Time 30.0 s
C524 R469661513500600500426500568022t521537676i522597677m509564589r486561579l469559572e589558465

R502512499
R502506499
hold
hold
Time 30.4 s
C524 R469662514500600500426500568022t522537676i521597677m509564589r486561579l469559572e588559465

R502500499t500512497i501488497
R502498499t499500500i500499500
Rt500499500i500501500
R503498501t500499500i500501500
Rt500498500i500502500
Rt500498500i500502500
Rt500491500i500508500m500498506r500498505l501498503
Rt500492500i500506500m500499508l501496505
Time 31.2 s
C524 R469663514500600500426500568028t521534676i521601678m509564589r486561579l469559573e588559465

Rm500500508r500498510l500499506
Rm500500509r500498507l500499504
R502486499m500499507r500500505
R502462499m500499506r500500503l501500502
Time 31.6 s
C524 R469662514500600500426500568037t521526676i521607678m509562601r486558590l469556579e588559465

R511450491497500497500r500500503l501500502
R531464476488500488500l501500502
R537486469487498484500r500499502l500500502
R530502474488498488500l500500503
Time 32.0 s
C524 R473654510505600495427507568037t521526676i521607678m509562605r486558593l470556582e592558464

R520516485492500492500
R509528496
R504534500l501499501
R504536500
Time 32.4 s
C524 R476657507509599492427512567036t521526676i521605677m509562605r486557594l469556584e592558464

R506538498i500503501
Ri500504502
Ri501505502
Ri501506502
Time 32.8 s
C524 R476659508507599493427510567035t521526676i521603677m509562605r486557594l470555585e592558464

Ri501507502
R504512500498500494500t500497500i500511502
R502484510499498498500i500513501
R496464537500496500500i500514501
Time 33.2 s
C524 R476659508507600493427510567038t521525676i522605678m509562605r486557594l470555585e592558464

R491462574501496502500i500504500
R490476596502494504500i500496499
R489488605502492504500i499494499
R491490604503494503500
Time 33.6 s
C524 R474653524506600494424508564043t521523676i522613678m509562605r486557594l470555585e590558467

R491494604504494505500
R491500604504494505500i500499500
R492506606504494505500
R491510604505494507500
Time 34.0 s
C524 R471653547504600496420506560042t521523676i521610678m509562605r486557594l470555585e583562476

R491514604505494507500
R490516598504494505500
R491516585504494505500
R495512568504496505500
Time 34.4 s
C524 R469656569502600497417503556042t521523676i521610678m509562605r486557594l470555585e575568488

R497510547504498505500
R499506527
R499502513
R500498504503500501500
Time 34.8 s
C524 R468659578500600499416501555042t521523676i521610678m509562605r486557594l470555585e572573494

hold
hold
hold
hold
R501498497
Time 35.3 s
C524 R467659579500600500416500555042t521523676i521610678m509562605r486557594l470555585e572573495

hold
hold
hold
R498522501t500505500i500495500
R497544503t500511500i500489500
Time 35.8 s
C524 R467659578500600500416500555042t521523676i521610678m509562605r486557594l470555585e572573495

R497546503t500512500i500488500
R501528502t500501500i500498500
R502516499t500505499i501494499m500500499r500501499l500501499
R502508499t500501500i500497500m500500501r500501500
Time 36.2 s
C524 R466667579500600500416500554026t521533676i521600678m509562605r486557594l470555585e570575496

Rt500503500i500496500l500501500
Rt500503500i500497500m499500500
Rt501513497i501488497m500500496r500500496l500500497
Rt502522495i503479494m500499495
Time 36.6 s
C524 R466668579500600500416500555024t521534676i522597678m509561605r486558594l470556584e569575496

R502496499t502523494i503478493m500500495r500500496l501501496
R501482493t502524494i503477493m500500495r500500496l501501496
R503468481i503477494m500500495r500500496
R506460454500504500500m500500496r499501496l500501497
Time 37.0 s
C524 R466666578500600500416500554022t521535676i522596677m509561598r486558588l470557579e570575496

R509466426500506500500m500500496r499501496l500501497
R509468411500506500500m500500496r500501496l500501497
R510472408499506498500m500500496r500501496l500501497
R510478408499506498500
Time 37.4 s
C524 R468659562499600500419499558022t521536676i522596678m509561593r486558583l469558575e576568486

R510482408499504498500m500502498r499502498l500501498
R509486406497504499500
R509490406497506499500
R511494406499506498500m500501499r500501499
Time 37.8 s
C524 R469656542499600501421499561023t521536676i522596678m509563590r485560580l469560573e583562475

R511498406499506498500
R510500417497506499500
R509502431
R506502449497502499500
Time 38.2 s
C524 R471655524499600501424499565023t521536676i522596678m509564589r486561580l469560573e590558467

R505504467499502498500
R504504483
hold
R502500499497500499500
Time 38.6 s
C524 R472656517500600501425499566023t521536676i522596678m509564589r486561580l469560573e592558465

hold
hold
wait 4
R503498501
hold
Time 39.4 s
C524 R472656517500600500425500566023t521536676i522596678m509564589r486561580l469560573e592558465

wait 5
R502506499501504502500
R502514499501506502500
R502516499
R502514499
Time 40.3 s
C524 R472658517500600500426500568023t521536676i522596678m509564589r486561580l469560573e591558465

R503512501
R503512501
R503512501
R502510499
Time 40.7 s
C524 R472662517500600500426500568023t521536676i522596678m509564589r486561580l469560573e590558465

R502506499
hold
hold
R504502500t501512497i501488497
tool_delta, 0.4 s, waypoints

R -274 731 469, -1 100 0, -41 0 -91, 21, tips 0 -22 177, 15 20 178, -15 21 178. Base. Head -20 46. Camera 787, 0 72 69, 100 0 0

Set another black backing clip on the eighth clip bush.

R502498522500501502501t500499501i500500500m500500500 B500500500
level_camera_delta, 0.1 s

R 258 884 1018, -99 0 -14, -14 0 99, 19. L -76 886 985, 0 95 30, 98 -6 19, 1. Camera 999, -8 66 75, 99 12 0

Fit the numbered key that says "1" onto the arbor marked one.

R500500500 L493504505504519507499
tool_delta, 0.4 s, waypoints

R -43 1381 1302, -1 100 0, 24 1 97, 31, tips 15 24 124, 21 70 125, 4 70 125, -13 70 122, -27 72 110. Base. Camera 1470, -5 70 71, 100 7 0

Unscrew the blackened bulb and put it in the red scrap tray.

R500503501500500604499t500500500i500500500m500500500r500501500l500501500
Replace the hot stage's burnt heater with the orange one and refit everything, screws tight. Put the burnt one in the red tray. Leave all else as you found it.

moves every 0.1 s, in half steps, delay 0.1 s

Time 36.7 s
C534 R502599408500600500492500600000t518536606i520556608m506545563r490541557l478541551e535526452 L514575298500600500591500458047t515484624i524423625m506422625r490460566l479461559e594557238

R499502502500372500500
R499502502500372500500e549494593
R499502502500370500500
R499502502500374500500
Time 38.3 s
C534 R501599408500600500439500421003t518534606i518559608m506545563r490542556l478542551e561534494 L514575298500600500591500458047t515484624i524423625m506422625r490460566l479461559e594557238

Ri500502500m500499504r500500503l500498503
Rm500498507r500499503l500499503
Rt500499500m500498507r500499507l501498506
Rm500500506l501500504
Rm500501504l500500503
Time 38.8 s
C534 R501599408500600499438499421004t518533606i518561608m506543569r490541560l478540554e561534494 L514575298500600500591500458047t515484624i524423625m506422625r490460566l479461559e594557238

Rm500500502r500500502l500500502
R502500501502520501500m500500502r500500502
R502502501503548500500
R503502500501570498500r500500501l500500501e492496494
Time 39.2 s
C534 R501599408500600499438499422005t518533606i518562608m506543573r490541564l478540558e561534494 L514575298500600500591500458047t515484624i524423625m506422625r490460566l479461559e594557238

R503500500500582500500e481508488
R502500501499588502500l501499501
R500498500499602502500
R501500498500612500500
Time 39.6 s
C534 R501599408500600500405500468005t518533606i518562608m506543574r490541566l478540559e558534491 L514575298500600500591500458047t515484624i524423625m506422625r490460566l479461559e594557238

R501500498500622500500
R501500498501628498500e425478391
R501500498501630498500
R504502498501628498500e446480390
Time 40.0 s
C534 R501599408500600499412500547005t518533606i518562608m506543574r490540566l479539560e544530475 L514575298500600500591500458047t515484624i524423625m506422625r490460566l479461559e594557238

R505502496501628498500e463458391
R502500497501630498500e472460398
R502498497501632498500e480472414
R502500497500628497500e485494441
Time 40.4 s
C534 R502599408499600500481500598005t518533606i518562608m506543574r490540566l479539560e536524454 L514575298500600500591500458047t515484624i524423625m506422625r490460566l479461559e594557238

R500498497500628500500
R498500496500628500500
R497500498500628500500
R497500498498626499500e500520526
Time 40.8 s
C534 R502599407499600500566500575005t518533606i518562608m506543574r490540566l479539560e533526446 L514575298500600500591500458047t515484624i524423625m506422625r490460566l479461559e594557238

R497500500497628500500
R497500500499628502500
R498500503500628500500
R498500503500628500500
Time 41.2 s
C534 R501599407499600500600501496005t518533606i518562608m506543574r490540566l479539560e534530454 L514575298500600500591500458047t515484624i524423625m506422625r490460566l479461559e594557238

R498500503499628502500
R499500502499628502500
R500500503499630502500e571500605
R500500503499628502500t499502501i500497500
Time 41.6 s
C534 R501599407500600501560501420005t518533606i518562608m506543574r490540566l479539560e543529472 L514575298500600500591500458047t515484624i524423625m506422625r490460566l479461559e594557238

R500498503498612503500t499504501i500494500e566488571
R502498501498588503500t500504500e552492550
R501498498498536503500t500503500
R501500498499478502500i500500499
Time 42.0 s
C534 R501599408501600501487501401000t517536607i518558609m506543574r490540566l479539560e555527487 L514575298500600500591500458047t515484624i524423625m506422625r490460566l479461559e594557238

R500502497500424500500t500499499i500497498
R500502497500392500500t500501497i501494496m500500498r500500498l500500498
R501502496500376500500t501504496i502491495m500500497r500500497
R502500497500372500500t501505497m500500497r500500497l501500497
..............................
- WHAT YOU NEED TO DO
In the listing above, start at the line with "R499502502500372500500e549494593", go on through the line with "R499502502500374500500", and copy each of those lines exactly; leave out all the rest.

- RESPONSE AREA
R499502502500372500500e549494593
R499502502500370500500
R499502502500374500500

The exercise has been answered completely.